We’ve all got a full plate of issues, with budgets growing, taxes increasing, and failing schools, but if we can’t promise our supporters that they won’t have angry protestors showing up on their lawn, we’re not going to have the resources to tackle any of those mission-critical issues. Protecting private charitable giving is mission critical, too.

Current Attacks on Donor Privacy

The Alabama Policy Institute, Goldwater Institute, Buckeye Institute, Washington Policy Center, Rio Grande Foundation, and Freedom Foundation of Minnesota, among several others have been actively engaged in educating people of the dangers of requiring non-profit groups to report the names and addresses of their donors to the government.

If you take a look at those groups again, you’ll notice something they do not have in common. They are in red, blue, and purple states. This is not a partisan issue. While it may seem like an attack that would come from the Left to harass and target conservatives based on our beliefs, the truth is, just as many Republicans introduce state-level disclosure bills as Democrats.

What’s really going on is that people in power who don’t like being challenged—from the Left or the Right—are using the force of law and state agencies to target their dissenting opponents.

We saw this in Georgia last year. A Republican lawmaker introduced a disclosure bill hours before the Legislature adjourned because Americans for Tax Reform had publicized his vote on a tax increase.

In states like Alabama and South Carolina, Republican lawmakers who want to out the supporters of their opponents took advantage of political scandals to push “ethics bills” that include mandatory disclosure provisions.
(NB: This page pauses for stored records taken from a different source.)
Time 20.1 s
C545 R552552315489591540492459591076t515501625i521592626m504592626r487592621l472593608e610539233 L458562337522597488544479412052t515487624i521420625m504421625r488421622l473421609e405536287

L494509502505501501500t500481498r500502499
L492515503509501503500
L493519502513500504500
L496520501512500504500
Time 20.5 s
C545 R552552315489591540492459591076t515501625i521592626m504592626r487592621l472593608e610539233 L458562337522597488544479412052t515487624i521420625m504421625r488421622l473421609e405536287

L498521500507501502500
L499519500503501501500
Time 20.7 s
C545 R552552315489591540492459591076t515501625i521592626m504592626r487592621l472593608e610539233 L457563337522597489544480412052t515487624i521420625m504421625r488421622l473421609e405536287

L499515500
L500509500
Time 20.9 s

Instead of shining a light where it matters—on the elected officials themselves—the focus becomes forcing private organization with a dissenting perspective on policy issues to report the names and addresses of their supporters to the government.
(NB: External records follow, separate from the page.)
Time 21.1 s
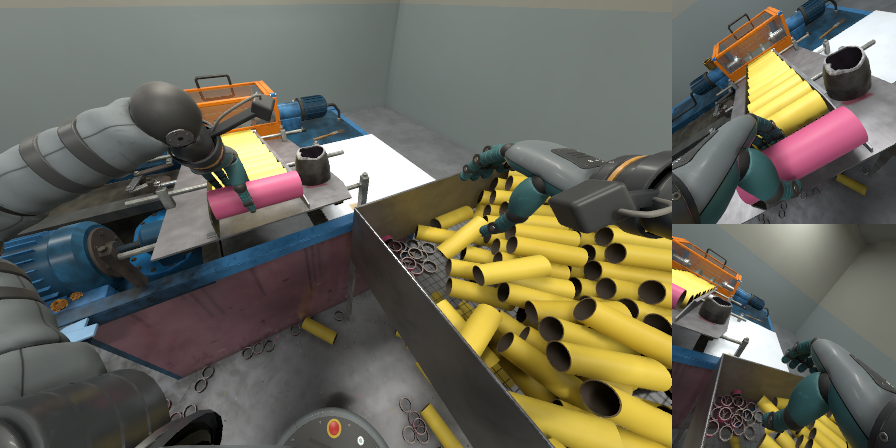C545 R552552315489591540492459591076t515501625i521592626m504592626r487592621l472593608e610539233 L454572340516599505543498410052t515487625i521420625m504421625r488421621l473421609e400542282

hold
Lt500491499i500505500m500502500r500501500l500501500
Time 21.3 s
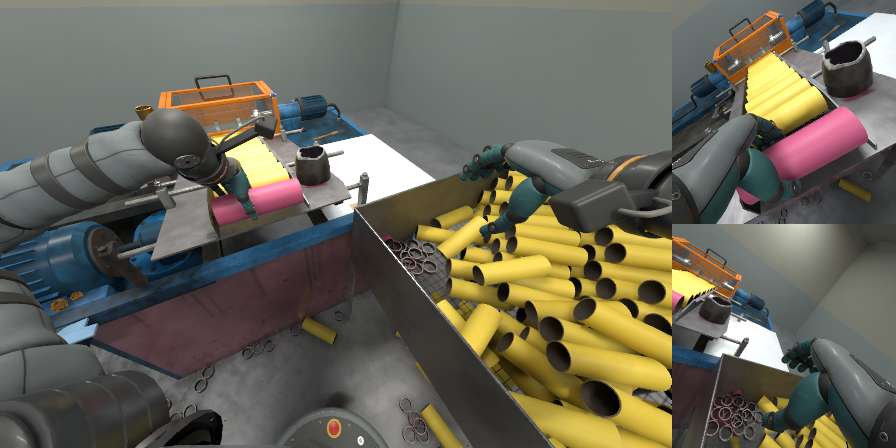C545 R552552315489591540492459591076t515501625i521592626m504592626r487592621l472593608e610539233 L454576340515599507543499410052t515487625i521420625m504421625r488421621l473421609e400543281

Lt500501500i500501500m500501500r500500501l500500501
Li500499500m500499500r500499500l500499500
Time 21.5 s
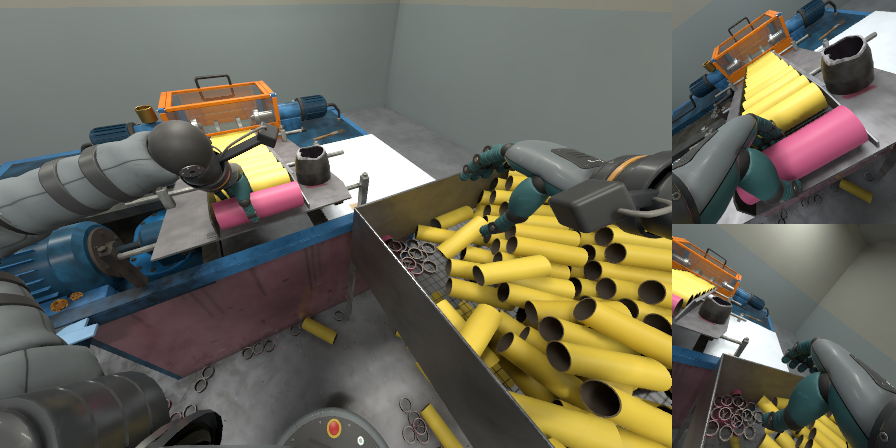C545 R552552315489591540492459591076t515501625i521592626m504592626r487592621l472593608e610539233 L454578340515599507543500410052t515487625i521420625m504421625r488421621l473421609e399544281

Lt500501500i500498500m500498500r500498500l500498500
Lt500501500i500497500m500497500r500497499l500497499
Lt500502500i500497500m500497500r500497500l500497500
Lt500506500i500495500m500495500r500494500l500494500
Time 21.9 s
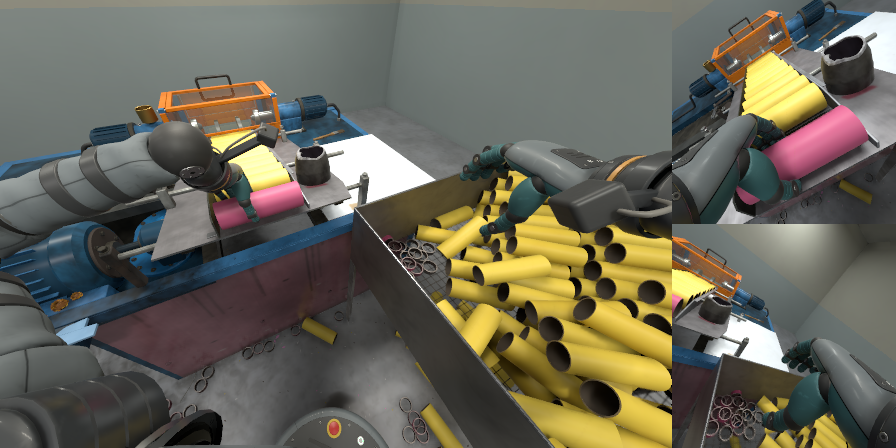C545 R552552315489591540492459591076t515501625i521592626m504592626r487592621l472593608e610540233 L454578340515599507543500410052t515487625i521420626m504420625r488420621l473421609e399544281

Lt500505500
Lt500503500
In at least six states this year, state lawmakers considered bills that were written so broadly and vaguely that everyday activities of 501c3 groups, like communicating with supporters about proposed laws that impact our missions, would have been reclassified as “electioneering communications” and the groups re-termed “political committees” and therefore subject to donor disclosure requirements that are meant for candidate campaign committees.

We are also seeing an effort to redefine what “coordination” means. In the campaign finance context, coordination has meant that a nonprofit group can’t join up with a candidate campaign to try to skirt campaign contribution disclosure laws. But now the push is to redefine coordination to prevent two private organizations that share a mission from working together to advance an idea. They want to use the law to prevent center-right groups from sharing information and resources.

Another troubling trend is that some state regulators are going it alone. Already in half-a-dozen states non-profits can be forced to hand over their list of top supporters before they can even do business in the state. The problem with this is that once a document is given to a state agency, it becomes subject to public records law. So, if a group is forced to turn over its supporter list to the state of New York in order to fundraise there, and a left-leaning group wanted to get that list, they could send a public records request to the state attorney general who regulates charities, and there is no mechanism in state law to decline the request. This provides a backdoor way for donors to be exposed.

We’re also seeing state ethics commissions and campaign finance regulators unilaterally decide that certain groups must reveal their donors before they can testify at the state legislature or engage in other First Amendment protected activities.

And, when activists supporting these laws can’t get lawmakers or regulators to force donor disclosure, they go straight to voters with misleading and deceptive ballot initiatives.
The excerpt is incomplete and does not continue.